Making intelligent IAM decisions
Sunday, April 14, 2013 at 12:50AM
Jeff the IAM Guy in certification attestation oracle identity governance OIA

Like much of the country, my area had local elections this past Tuesday. I haven’t missed an election since 1980, because I think everybody who CAN vote SHOULD. Leading up to it, we got hit up for our opinions, our vote, our front yard (for placement of signs). We received a robo-call from a lady running for the library board, and on this call, she read, very badly, from an index card. Not a ringing endorsement.

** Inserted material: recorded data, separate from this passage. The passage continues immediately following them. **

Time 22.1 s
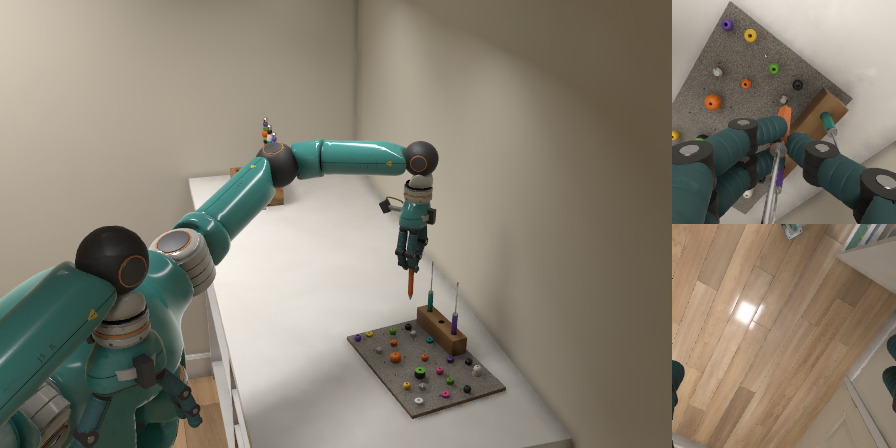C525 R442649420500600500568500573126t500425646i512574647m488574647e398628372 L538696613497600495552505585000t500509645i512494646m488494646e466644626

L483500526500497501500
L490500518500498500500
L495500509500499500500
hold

We were also hit on to vote for a particular individual who I personally think is full of it. I’ve heard him speak on a number of issues over the years, and discovered that he will tell you whatever you want to hear. I knew enough about him to know that I would never vote for him. There were other people running, of course, but I didn’t know enough about them to take a swag at them. There were flyers on our doorknobs, editorials, position statements in the paper, televised speeches, websites. But when you’re on two to four planes a week, it’s hard to keep up. And therefore it’s hard to make informed decisions.

But when you’re in charge of identity, access, security, and compliance, you can’t use that excuse. You MUST make informed decisions. And you need to provide justifications for your decisions. If you provide access to a user, if you provide entitlements, if you recertify somebody’s existing entitlements, you need to have all the necessary info in front of you.

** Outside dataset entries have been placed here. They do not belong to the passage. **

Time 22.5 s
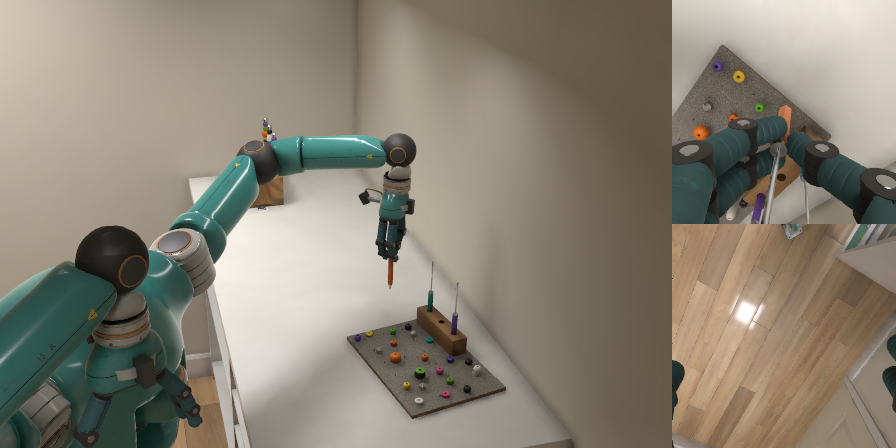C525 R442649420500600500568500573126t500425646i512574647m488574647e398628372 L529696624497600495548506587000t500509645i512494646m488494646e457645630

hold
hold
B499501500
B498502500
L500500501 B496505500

It’s all about having all that info, right? So you want the info to be there, and you want that info EASILY RETRIEVED. I mean, you’ve always got the data someplace, but the trick is to have it handy. It’s a pain in the wazoo if you need to print a bunch of reports, correlate them, perform a ton of queries. Ouch.

Imagine you get a workflow-driven request to approve somebody’s access. And imagine it’s somebody you don’t know. You could make a bunch of calls, send some emails or texts, and then make the decision. Better yet, the system could instantly cough up what other entitlements this user has, his entire profile, his risk score. You could call up who else in the workflow chain has already approved it, or who else would follow you in the decision tree. This would let you make that informed decision. It would also, let’s be honest, be a little CYA.

And now it’s time to certify existing user access. Should the user in front of you keep his access? Should he lose it? Do you know enough about him to make any kind of decision?

Ideally, you would have immediate access to what else that person has access to. His roles. His entitlements. And once again, for CYA, you might want to know his certification history.

If there’s some question in your mind as to whether the user has the access legitimately, you might want to know how he got it in the first place. Did he request it? Did his manager request it for him? Was it given to him automatically by the system once he was entered into the HR system? Any of these lend to legitimacy. But if you can’t tell HOW he got it, it might be a clue that he backdoored into it. For example, he may have gotten membership in an Active Directory group via that poor man’s provisioning tool, the AD admin console. Big no-no. And maybe he SHOULD have the access, but didn’t get it the right way, meaning it’s poorly documented, so he needs to lose it, then come back in the right way.

This is one of the reasons I dig the latest version of Oracle Identity Governance. I can always access the information I need in order to make those informed decisions. It keeps me secure, it keeps me compliant, and most importantly, it keeps me out of trouble. I don’t want to elect village trustees who might set the town on fire, and I don’t want people having access they shouldn’t have because they might set the entire company on fire.